Cloudy outlook stifles consumer confidence

Michael Mehr
(Australian Associated Press)


Consumer confidence slipped during the weekend according to an ANZ survey that suggests inflation expectations are at a three-month low amid concerns about the outlook for the Australian economy.

The ANZ-Roy Morgan Australian Consumer Confidence index fell 1.1 per cent from the previous week, with respondents’ views of the economy over the next 12 months sliding 2.6 per cent and sentiment about conditions during the next five years dropping 4.9 per cent.

Perceptions about the economy over the forthcoming year were at the lowest levels since April 2017 and optimism about the five-year period sank to depths last recorded in October 2017.

The weekly measure of consumer mood, which is based on about 1,000 face-to-face interviews conducted on Saturdays and Sundays, also registered a 0.3 per cent increase in people who said they felt better off now compared with a year ago.

People’s sense of optimism about the finances of themselves and their family during the next 12 months edged up 0.2 per cent.

The survey’s “time to buy a major household item” metric rose 0.4 per cent.
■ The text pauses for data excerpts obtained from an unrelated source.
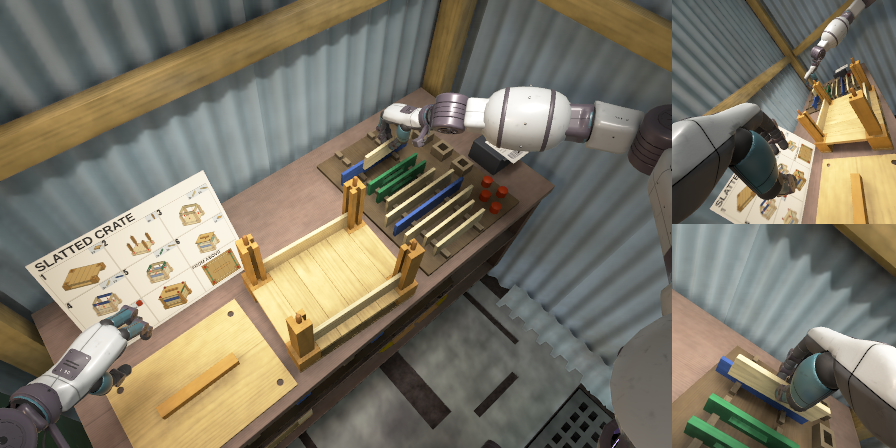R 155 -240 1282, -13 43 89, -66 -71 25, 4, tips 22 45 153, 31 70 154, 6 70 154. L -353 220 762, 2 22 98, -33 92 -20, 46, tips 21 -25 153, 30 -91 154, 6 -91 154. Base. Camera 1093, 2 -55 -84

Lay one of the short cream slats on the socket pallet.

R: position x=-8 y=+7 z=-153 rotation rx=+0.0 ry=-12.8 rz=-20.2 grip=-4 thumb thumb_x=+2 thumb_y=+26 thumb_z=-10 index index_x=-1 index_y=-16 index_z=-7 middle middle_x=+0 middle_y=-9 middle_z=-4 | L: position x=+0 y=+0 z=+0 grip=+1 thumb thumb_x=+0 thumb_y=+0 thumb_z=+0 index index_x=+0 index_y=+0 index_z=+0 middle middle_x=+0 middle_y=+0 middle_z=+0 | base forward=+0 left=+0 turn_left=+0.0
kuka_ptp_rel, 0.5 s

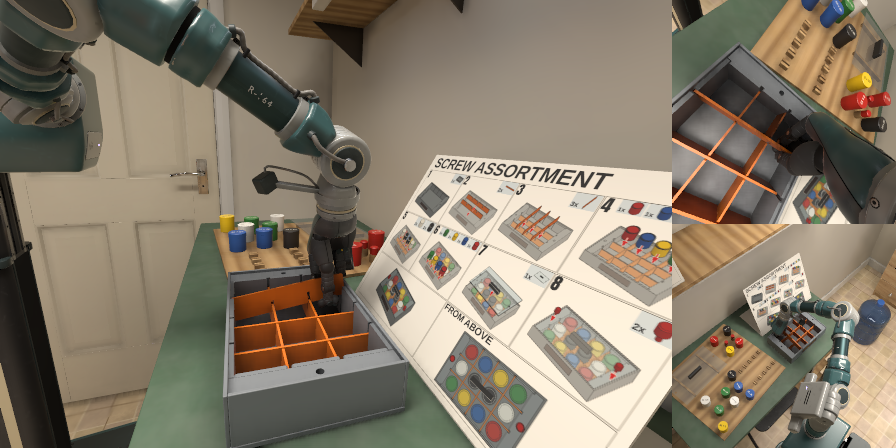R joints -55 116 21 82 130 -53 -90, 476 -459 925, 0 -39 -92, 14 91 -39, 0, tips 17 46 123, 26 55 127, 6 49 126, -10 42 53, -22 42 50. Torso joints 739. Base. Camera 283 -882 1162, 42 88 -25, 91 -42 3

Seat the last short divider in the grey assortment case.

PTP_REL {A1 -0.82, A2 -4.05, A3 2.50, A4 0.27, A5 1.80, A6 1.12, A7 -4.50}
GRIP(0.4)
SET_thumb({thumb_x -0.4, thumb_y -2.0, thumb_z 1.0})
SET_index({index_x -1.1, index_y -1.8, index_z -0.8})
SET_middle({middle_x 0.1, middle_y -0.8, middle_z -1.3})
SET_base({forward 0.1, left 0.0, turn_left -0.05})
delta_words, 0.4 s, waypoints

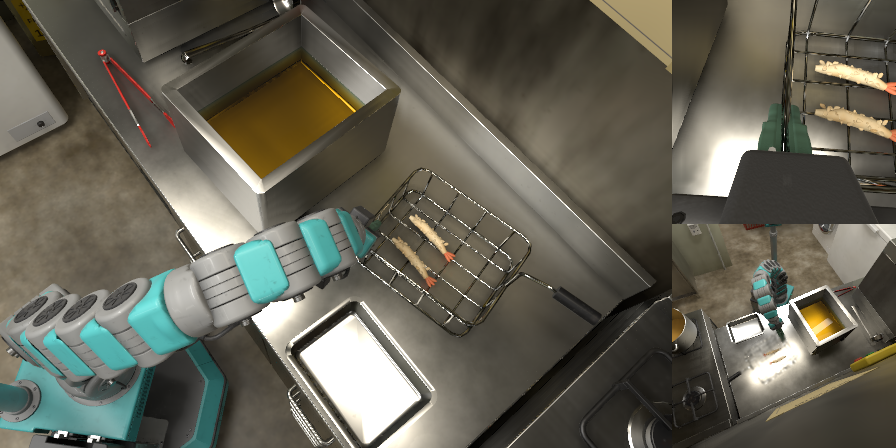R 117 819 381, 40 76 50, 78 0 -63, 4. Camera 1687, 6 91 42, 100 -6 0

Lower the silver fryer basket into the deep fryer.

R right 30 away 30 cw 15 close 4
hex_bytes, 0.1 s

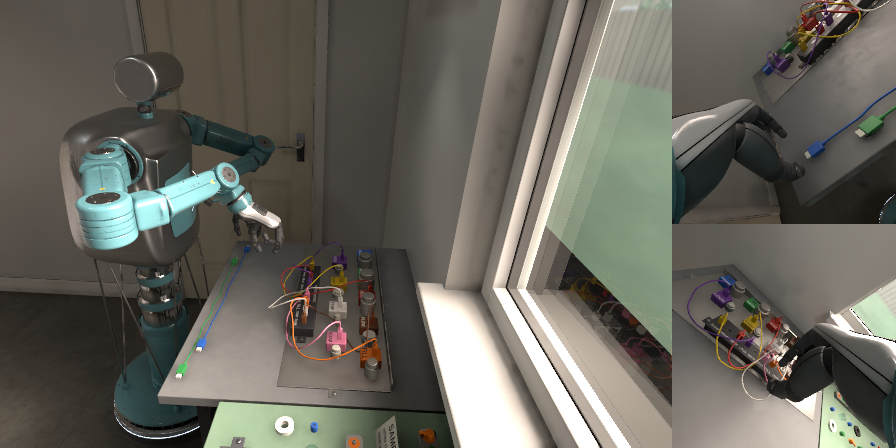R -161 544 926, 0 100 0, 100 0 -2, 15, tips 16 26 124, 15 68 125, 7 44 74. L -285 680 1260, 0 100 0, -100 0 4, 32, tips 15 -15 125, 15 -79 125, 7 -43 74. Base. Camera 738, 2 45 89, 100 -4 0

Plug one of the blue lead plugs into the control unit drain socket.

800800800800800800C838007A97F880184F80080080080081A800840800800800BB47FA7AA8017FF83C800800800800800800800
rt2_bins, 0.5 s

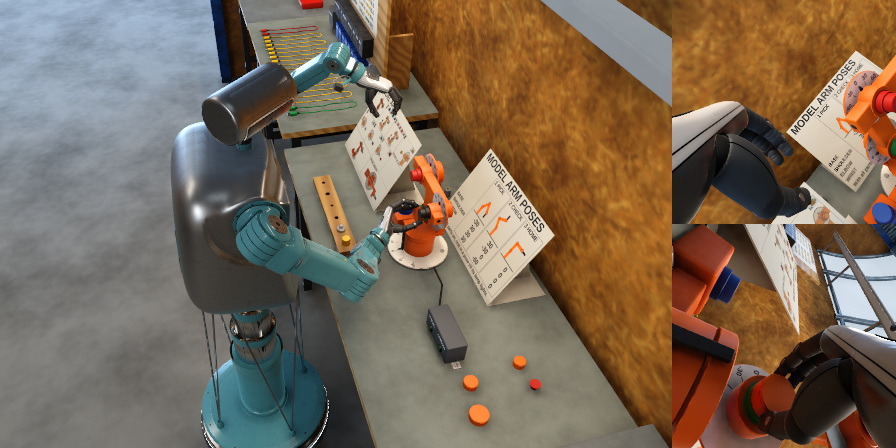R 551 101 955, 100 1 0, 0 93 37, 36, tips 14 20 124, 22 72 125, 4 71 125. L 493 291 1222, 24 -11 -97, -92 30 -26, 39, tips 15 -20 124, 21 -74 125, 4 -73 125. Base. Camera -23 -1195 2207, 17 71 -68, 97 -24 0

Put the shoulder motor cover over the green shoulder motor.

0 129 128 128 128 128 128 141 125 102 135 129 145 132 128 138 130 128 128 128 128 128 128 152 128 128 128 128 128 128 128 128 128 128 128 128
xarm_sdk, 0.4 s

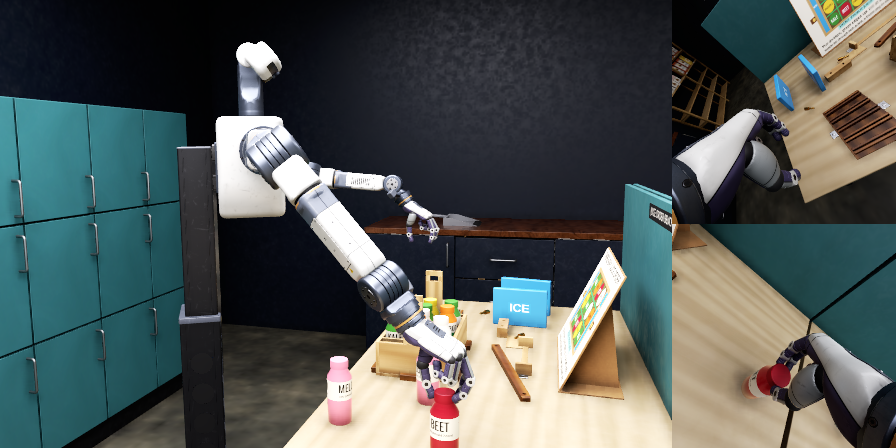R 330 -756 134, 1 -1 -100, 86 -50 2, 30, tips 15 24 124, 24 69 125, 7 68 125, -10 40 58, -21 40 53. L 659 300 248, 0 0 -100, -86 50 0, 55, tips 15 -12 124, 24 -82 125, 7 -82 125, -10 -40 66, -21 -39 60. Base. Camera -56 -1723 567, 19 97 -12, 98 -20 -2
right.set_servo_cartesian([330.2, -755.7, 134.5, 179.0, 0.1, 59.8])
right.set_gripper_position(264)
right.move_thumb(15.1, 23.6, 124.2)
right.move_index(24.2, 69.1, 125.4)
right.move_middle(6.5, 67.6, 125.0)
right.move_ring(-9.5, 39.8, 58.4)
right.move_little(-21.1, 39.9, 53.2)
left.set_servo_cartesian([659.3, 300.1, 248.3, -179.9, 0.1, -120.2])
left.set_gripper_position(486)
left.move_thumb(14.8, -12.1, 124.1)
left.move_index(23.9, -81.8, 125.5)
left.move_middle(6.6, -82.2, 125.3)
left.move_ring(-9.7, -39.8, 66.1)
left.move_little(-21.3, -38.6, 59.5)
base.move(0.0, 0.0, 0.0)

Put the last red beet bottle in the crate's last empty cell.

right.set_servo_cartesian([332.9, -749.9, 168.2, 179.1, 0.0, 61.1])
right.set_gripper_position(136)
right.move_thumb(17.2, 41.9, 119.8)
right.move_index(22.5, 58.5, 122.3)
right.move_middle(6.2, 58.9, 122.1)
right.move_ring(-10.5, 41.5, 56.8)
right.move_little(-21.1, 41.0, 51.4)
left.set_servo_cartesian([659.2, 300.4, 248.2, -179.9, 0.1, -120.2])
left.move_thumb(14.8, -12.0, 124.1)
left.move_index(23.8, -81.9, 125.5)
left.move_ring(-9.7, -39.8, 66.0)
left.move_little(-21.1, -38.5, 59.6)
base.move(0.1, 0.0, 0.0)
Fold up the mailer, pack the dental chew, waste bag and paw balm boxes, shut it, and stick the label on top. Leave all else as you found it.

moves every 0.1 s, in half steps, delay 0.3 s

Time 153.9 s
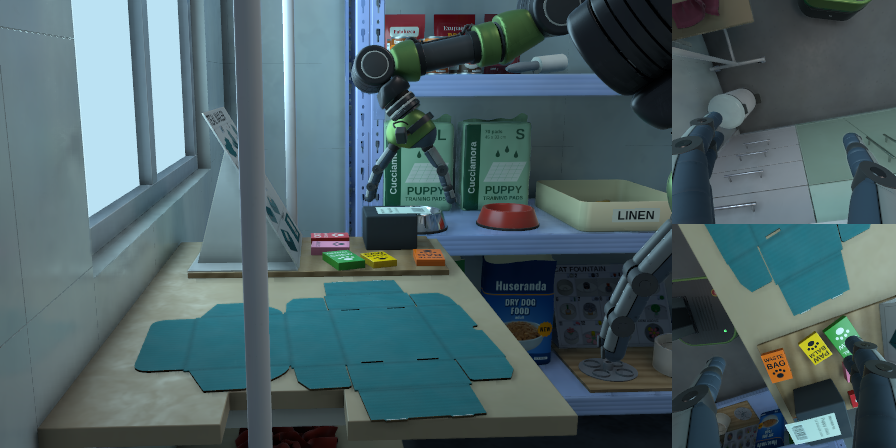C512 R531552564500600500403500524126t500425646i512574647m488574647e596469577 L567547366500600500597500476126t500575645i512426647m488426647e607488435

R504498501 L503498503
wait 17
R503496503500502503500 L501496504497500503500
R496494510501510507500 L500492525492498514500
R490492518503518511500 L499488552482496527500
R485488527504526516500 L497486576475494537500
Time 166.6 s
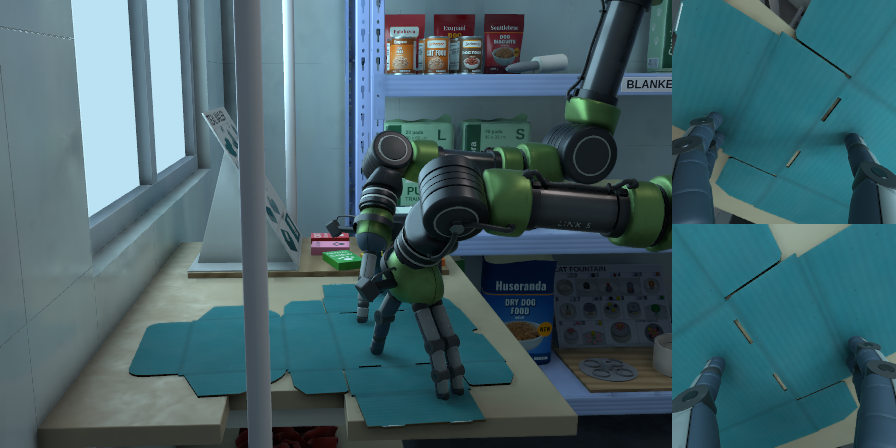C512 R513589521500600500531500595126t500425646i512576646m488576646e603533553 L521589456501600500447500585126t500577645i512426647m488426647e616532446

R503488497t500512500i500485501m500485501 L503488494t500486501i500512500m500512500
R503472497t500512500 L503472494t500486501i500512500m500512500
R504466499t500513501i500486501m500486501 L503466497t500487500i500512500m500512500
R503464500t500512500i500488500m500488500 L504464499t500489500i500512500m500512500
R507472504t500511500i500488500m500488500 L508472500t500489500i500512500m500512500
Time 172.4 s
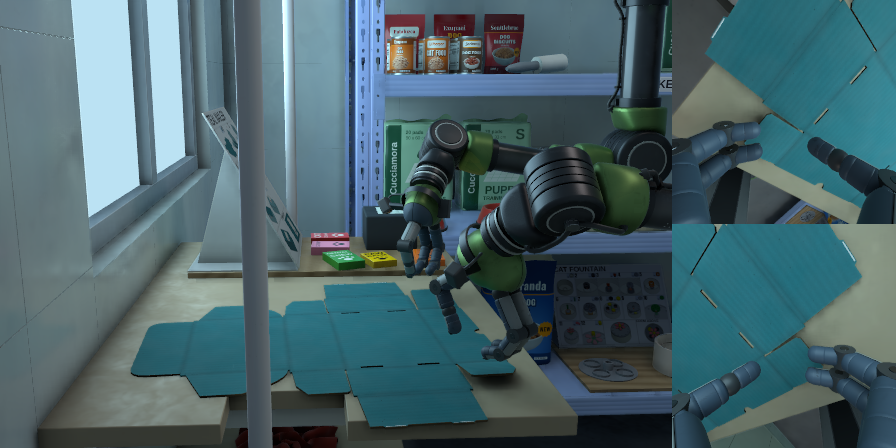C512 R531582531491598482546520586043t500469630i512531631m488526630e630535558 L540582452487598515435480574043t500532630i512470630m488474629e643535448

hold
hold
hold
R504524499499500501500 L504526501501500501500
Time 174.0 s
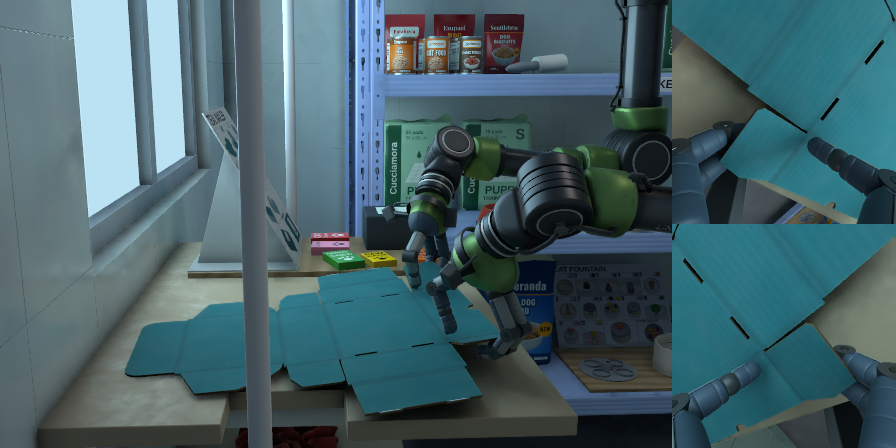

Respondents in the poll anticipated inflation would reach 3.8 per cent in two years, an expectation that is the lowest since the weekend of August 17-18, down from 4.1 per cent in the previous week.

The Reserve Bank of Australia has a target inflation rate of between 2.0 per cent and 3.0 per cent although the most recent calculation puts it at an annual rate of 1.7 per cent.

“Renewed weakness in the weekly reading of inflation expectations will be a concern for the RBA,” ANZ economist David Plank said.